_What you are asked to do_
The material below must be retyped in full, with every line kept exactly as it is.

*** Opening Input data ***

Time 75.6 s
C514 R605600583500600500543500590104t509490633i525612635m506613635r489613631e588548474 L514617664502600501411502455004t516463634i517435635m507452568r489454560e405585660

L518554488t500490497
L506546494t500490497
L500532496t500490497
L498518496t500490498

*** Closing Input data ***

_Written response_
Time 75.6 s
C514 R605600583500600500543500590104t509490633i525612635m506613635r489613631e588548474 L514617664502600501411502455004t516463634i517435635m507452568r489454560e405585660

L518554488t500490497
L506546494t500490497
L500532496t500490497
L498518496t500490498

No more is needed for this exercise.